The procollagen-lysine, 2-oxoglutarate 5-dioxygenase 1 (PLOD1) gene may affect arterial integrity through enzymatic roles and the modulation of vascular smooth muscle cells. We present a complicated vascular case of an 8-year-old male child with Ehlers-Danlos syndrome type VI. The patient was diagnosed with a ruptured pseudoaneurysm of the infrarenal abdominal aorta.
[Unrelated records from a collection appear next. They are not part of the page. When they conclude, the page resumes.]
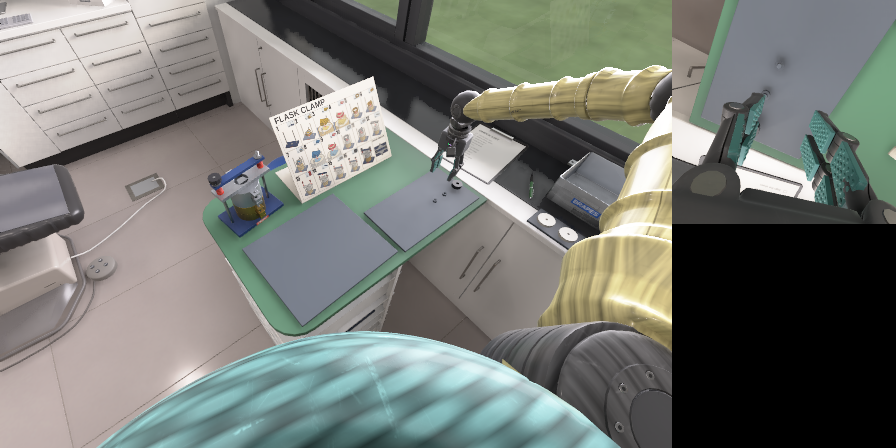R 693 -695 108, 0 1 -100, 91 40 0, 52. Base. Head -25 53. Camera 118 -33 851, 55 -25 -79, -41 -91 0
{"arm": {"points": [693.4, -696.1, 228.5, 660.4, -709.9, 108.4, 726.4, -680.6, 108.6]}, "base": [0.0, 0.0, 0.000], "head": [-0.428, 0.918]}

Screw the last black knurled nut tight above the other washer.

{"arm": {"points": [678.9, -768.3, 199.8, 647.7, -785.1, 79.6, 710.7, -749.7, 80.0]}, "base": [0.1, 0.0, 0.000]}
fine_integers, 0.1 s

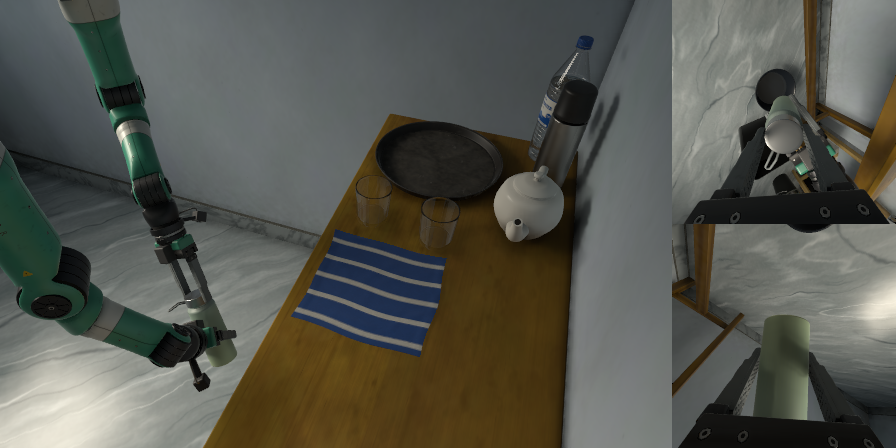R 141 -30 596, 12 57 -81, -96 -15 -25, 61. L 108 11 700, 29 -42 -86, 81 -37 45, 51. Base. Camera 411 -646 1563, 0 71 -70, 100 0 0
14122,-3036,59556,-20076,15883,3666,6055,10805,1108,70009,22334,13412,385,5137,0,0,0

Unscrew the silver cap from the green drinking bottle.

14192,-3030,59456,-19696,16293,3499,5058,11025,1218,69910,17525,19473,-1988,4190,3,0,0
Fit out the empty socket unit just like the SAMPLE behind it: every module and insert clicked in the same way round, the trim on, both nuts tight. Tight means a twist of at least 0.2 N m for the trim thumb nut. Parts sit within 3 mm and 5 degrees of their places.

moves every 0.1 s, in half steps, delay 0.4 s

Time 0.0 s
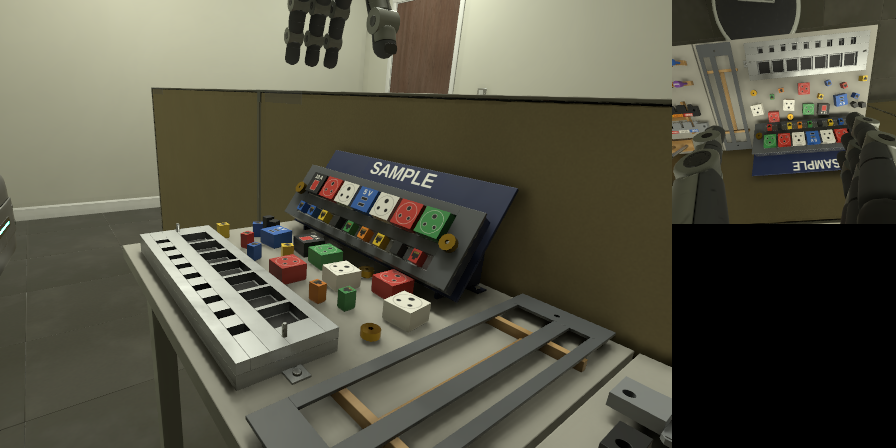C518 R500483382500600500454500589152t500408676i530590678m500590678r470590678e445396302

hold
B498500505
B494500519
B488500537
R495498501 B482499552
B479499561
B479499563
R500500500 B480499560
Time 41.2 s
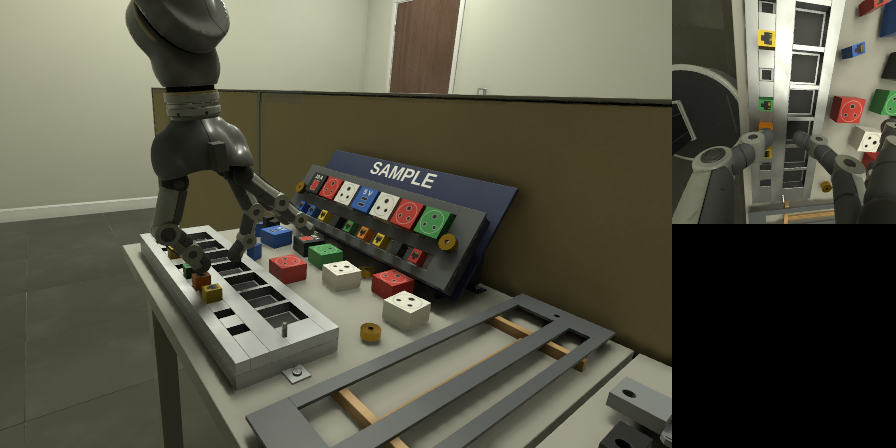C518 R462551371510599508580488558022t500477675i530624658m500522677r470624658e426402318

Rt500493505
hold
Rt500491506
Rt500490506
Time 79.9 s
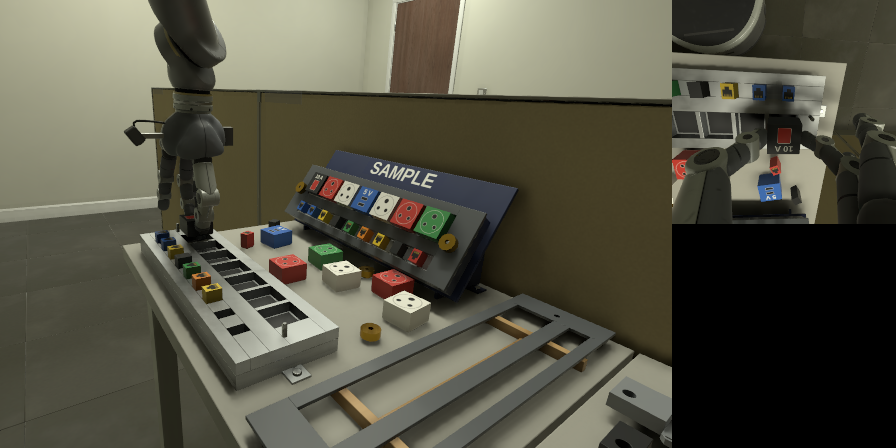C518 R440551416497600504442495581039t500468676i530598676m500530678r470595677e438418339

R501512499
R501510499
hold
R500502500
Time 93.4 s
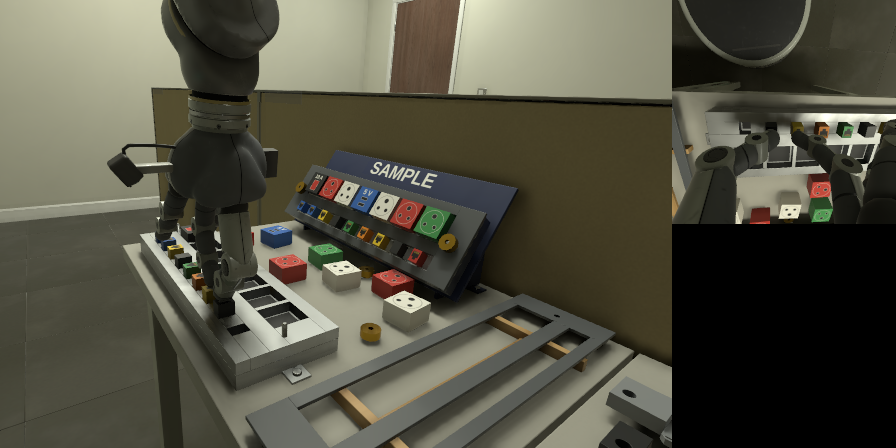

Endovascular treatment was performed using a covered self-expandable endograft. However, complications arose at the vascular access sites during the procedure, highlighting arterial fragility. PLOD1 mutations can be associated with false abdominal aortic aneurysms or arterial fragility. Open repair poses a high risk for patients with Ehlers-Danlos syndrome. Although the long-term results are unknown, endovascular stent grafts may be a suitable option for emergency clinical scenarios such as ruptured abdominal aortic pseudoaneurysms. Ehlers-Danlos syndrome is a connective tissue disorder characterized by joint hypermobility, skin elasticity, disability, abnormal scarring, and vascular complications.